Accordingly, he said that running multiple successful pre-approval inspections is of “key importance” for most drug sponsors, helping to minimize the likelihood of rejection. Contracting the services of former FDA reviewers could be helpful in this regard, Tsai suggested.
Singh concurred, saying sponsors “should prioritize facility inspections for reinforcing robust quality management systems,” using “validated analytical methods and strong stability data” to back their manufacturing packages. Companies should also have independent assessors review their applications to determine gaps and other weaknesses well ahead of submission, she said.

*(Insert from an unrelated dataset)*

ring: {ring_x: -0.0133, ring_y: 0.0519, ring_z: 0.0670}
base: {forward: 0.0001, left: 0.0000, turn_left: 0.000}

This advice is especially important for first-time or otherwise inexperienced drugmakers, according to Singh. These companies should “lean on external expertise,” she said, in addition to comprehensively planning their regulatory activities and meetings and keeping strict timelines.
On the clinical front, both Singh and Tsai agreed that being on the same page with the FDA from the outset and keeping the agency abreast with a company’s development strategy and managing the regulator’s expectations are critical to avoid unexpected rejections.
“Proactive, consistent FDA engagement throughout development is crucial,” Singh said. “Mapping out interactions, scheduling meetings, documenting feedback, and addressing concerns before filing reduces CRL rates.”
These recommendations point to how industry can leverage the FDA’s new CRL publication policy to “learn from common failure patterns and strengthen their regulatory strategies for greater approval success,” Singh said.
For Suvannavejh, however, the FDA’s publication of CRLs goes beyond how it can help sponsors, and indeed, even beyond the biopharma sphere. “This is much more about restoring credibility to an agency whose reputation both in the U.S. and abroad has been significantly damaged over the past two years,” he said.